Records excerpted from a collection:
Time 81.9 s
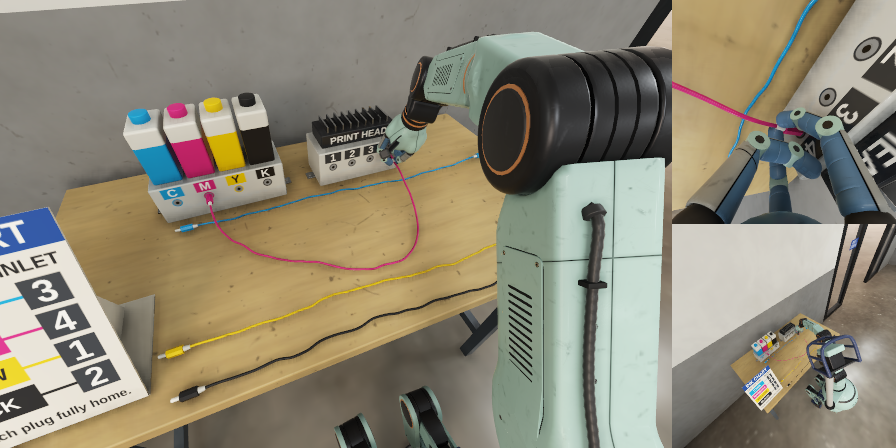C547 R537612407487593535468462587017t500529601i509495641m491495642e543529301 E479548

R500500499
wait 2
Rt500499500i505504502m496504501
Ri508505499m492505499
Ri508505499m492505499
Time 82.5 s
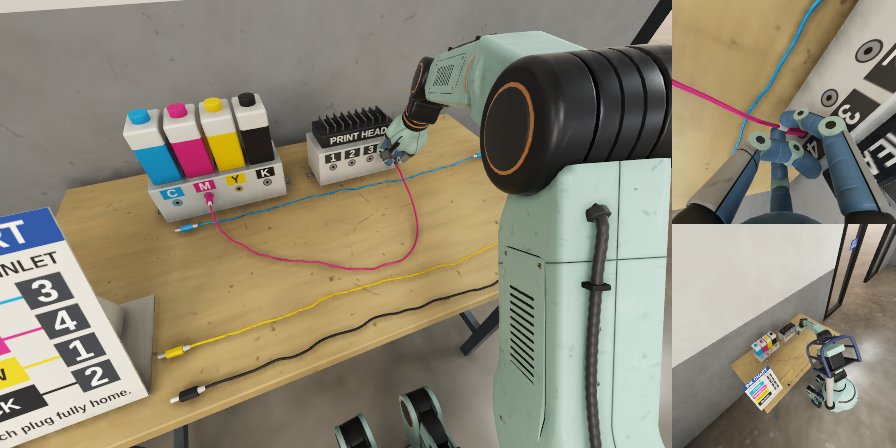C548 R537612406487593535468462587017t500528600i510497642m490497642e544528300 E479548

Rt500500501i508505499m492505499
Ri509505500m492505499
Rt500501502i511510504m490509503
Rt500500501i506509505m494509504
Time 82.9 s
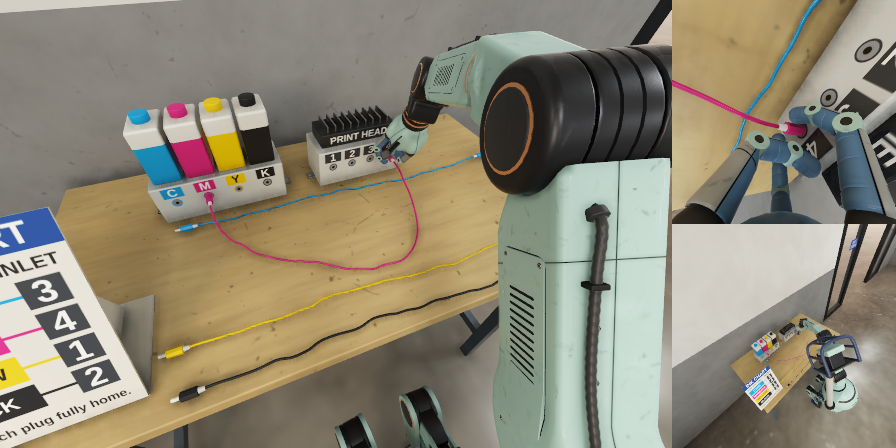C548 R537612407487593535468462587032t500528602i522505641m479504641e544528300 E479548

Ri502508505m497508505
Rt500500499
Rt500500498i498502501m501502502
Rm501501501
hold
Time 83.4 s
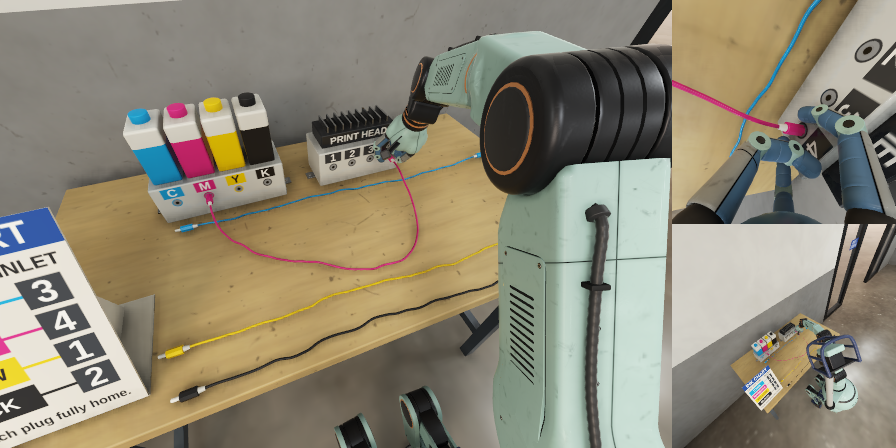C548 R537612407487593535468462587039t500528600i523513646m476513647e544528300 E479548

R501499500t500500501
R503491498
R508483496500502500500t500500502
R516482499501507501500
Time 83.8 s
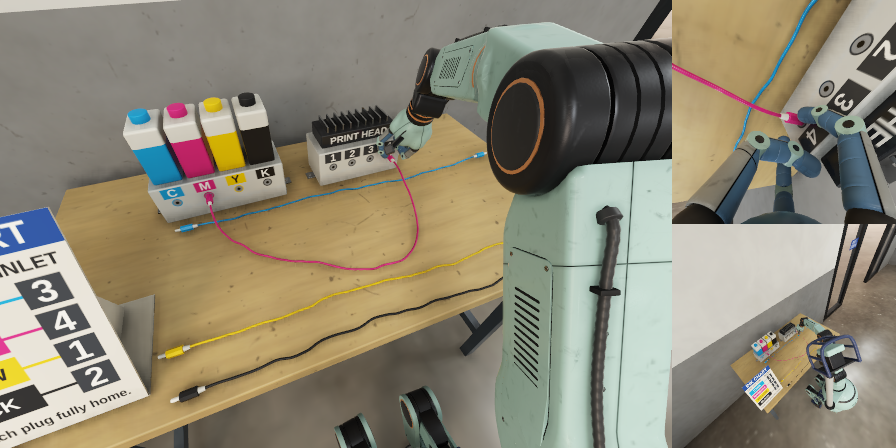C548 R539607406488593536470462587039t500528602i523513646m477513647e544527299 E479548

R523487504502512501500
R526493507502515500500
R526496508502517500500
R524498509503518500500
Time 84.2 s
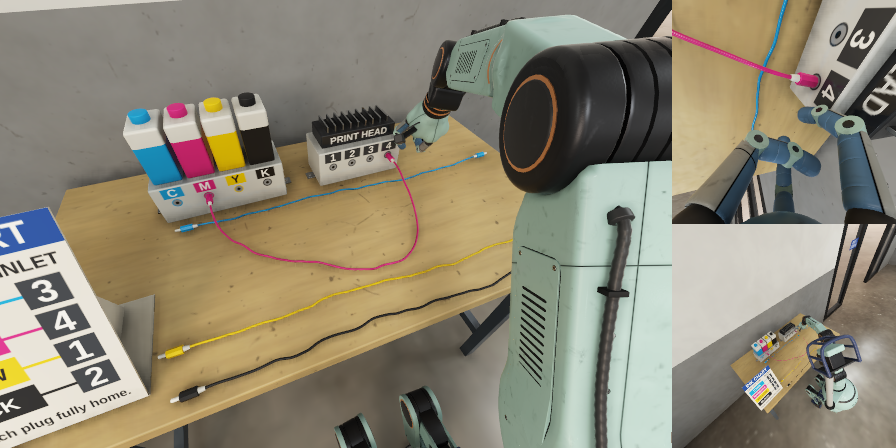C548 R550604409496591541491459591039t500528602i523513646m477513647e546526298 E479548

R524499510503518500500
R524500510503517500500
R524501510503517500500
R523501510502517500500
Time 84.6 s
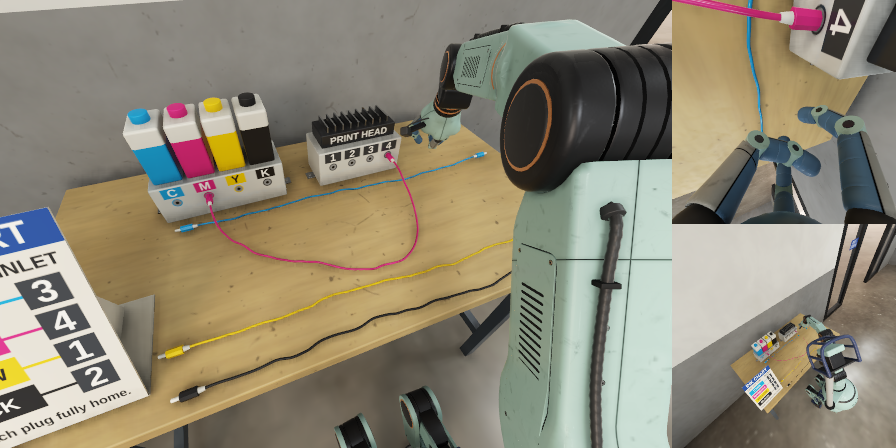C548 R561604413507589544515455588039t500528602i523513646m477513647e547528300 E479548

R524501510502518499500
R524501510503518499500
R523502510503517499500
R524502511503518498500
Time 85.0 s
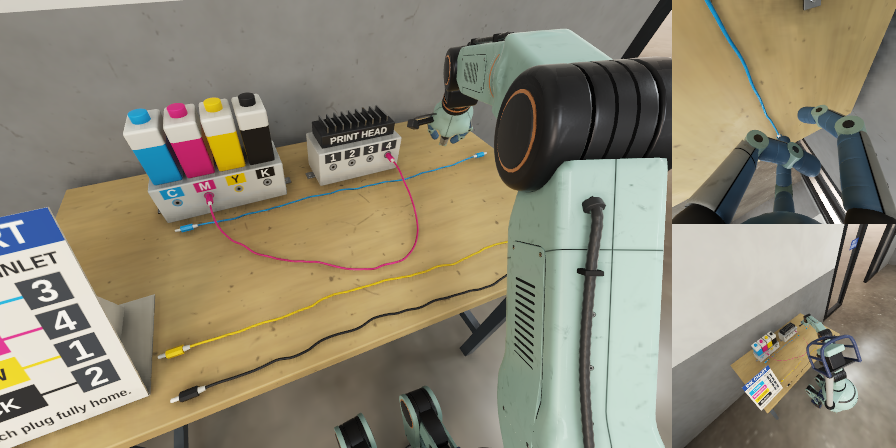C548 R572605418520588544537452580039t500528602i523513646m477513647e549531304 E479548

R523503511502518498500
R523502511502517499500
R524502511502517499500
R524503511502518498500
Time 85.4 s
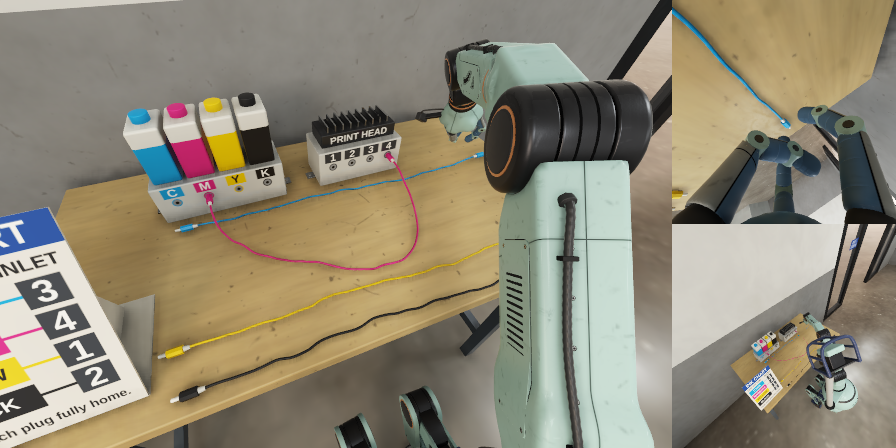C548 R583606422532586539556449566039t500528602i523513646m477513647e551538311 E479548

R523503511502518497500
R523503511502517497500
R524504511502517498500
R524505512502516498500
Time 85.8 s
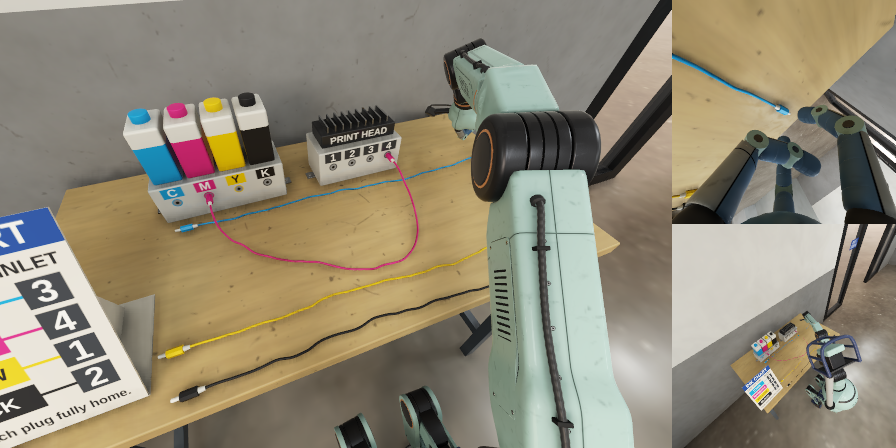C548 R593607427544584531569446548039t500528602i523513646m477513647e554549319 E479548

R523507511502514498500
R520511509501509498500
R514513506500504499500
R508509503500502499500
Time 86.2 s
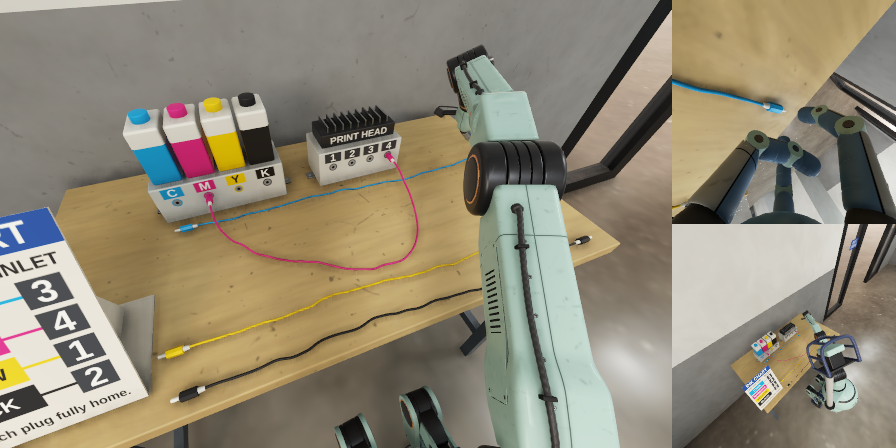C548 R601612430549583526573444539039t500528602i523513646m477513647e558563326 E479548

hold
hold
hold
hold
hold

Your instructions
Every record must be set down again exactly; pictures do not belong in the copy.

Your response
Time 81.9 s
C547 R537612407487593535468462587017t500529601i509495641m491495642e543529301 E479548

R500500499
wait 2
Rt500499500i505504502m496504501
Ri508505499m492505499
Ri508505499m492505499
Time 82.5 s
C548 R537612406487593535468462587017t500528600i510497642m490497642e544528300 E479548

Rt500500501i508505499m492505499
Ri509505500m492505499
Rt500501502i511510504m490509503
Rt500500501i506509505m494509504
Time 82.9 s
C548 R537612407487593535468462587032t500528602i522505641m479504641e544528300 E479548

Ri502508505m497508505
Rt500500499
Rt500500498i498502501m501502502
Rm501501501
hold
Time 83.4 s
C548 R537612407487593535468462587039t500528600i523513646m476513647e544528300 E479548

R501499500t500500501
R503491498
R508483496500502500500t500500502
R516482499501507501500
Time 83.8 s
C548 R539607406488593536470462587039t500528602i523513646m477513647e544527299 E479548

R523487504502512501500
R526493507502515500500
R526496508502517500500
R524498509503518500500
Time 84.2 s
C548 R550604409496591541491459591039t500528602i523513646m477513647e546526298 E479548

R524499510503518500500
R524500510503517500500
R524501510503517500500
R523501510502517500500
Time 84.6 s
C548 R561604413507589544515455588039t500528602i523513646m477513647e547528300 E479548

R524501510502518499500
R524501510503518499500
R523502510503517499500
R524502511503518498500
Time 85.0 s
C548 R572605418520588544537452580039t500528602i523513646m477513647e549531304 E479548

R523503511502518498500
R523502511502517499500
R524502511502517499500
R524503511502518498500
Time 85.4 s
C548 R583606422532586539556449566039t500528602i523513646m477513647e551538311 E479548

R523503511502518497500
R523503511502517497500
R524504511502517498500
R524505512502516498500
Time 85.8 s
C548 R593607427544584531569446548039t500528602i523513646m477513647e554549319 E479548

R523507511502514498500
R520511509501509498500
R514513506500504499500
R508509503500502499500
Time 86.2 s
C548 R601612430549583526573444539039t500528602i523513646m477513647e558563326 E479548

hold
hold
hold
hold
hold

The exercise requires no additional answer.